Triacylglycerols are synthesized and stored in specialized cells called adipocytes, which make up adipose tissue and are generally located under the skin. Adipocytes consist of the necessary organelles along with a large droplet of triacylglycerols that takes up almost the whole cell volume. These lipids are transported throughout the body through the bloodstream.
Membrane Lipids
Membranes consist of three major classes of membrane lipids: phospholipids, glycolipids, and sterols. Membranes are also embedded with proteins, and will be discussed in another section.
Phospholipids
Phospholipids are the most important membrane lipids. Phosphoglycerids, like triacylglycerols, consist of a glycerol backbone. The first carbon on the glycerol molecule is attached to a fatty acid tail that is generally saturated, the second carbon is also attached to a fatty acid tail that is normally unsaturated, and the third carbon is attached to the hydrophilic phosphate head group.
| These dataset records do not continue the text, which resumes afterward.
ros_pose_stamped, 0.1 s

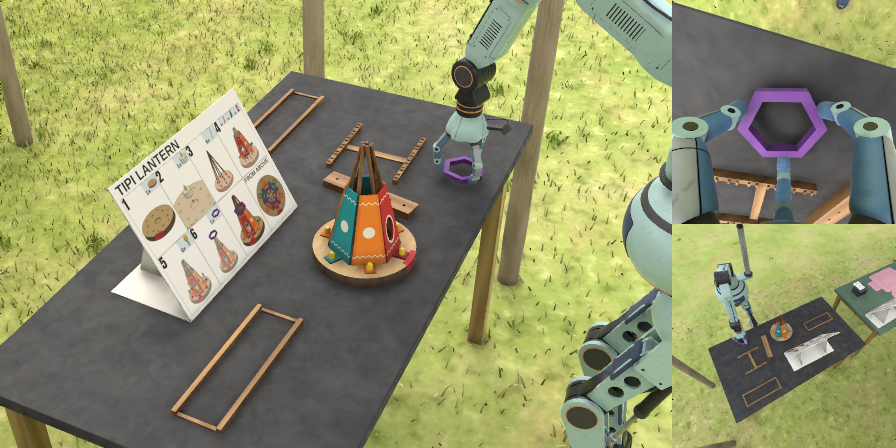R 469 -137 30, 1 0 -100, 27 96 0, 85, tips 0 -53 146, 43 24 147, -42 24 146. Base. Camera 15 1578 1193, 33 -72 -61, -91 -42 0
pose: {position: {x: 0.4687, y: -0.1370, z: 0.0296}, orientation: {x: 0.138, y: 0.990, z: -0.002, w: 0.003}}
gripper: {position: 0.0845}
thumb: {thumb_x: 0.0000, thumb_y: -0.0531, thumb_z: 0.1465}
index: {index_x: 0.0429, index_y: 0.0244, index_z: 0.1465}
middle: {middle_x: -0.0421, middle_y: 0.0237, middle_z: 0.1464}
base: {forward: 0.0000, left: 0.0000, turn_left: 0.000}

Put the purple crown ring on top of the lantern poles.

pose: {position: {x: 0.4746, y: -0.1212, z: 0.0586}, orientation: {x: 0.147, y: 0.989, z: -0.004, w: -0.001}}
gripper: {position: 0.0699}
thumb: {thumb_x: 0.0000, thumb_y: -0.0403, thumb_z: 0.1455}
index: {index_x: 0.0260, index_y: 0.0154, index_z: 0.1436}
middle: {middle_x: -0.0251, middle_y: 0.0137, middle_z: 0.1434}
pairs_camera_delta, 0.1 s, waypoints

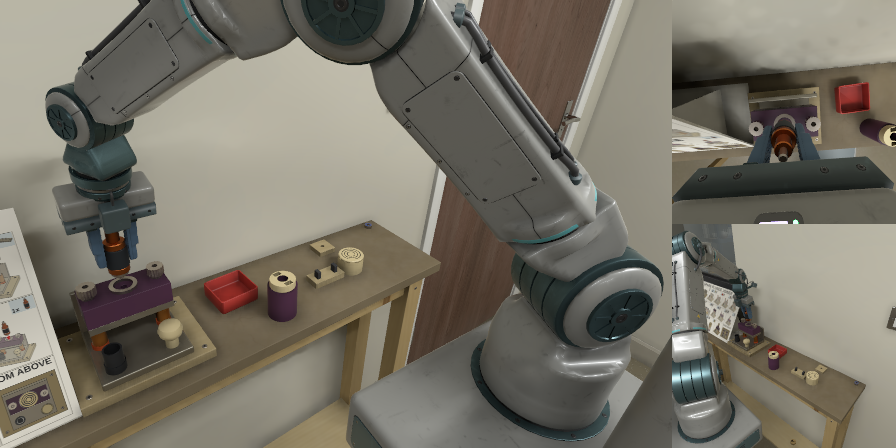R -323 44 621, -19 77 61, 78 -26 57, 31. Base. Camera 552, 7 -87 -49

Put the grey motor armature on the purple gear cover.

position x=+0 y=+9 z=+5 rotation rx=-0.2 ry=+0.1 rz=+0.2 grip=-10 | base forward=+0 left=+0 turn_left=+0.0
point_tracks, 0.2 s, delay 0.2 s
Below are a few common phospholipids:
Phosphatidylserine
Phosphatidylcholine
Phosphatidylethanolamine
Phosphatidylinositol
Diphosphatidylglycerol
Phospholipids that have a shingosine backbone (shown in red) are called sphingolipids. A sphingosine molecule consists of an amino alcohol and a long unsaturated hydrocarbon tail. An example of a common sphingolipid is sphingomyelin:
Glycolipids and Sterols
Glycolipids are characterized by their attached carbohydrate groups. Their function is to serve as markers for the cell so it can be recognized by other cells, molecules, etc. Sterols are characterized by a tetra-ring base. Cholesterol (left), a common sterol in membranes, is distinguished by this specific base, hydrophopic additions, and a hydrophilic hydroxy group.
Lipid Solubility
When phospholipid molecules are in a water solvent, they simply float on the surface with their hydrophilic heads in the water and their hydrophobic tails exposed to the air. However, after passing the "critical micelle concentration", they are spontaneously able to form micells. At even higher concentrations, phospholipids can be submerged in the solvent by forming bilayer leaflets, structures analogous to membranes.
Phase Transitions
Phopholipid bilayers can transition from being a gel to a liquid crystal state with the addition of heat. The presence of longer chains increases this transition temperature and decrease fluidity of the bilayer. Conversely, presence of double bonds lowers the transition temperature and increases fluidity. Cholesterol tends to make the gel state more fluid and the liquid crystal state less fluid. Protein complexes are also affected by the membrane phase, because they function better in a liquid crystal but stay together better in a gel. All of these phenomena can be explained by the effects of van der Waal's forces discussed above.